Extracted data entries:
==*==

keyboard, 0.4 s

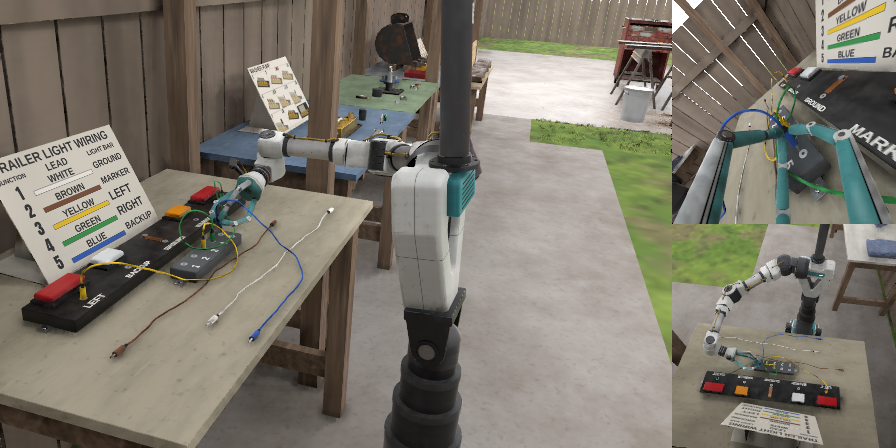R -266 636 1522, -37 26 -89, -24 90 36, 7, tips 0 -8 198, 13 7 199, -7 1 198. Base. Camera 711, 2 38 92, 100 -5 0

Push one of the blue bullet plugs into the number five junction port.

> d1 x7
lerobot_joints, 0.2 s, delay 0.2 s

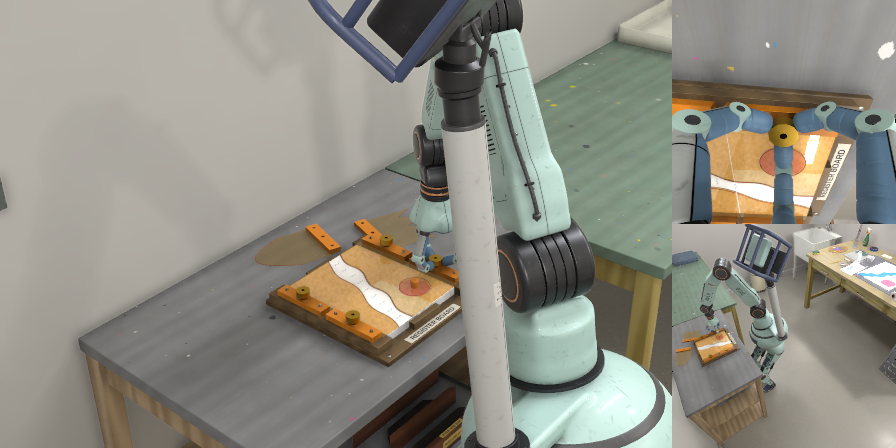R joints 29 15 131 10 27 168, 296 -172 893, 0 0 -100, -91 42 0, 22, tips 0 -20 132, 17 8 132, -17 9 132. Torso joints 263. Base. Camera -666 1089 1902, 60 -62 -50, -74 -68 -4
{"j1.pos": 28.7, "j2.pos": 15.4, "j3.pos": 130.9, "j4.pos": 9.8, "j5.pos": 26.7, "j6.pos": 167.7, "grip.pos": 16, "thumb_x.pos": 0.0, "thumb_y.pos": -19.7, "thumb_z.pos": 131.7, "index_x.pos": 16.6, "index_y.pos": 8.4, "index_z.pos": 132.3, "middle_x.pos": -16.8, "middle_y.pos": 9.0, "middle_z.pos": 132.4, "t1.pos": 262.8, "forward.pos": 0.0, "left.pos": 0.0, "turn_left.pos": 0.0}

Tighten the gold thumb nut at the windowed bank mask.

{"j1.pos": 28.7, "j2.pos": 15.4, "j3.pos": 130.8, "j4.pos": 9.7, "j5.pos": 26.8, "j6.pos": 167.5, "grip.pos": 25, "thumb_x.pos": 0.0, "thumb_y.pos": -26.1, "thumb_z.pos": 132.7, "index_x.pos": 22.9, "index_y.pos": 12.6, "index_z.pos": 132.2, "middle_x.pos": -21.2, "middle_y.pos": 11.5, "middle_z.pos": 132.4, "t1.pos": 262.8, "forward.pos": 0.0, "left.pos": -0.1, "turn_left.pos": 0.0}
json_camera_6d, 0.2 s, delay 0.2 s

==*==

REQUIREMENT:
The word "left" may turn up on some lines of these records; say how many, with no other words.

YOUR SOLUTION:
2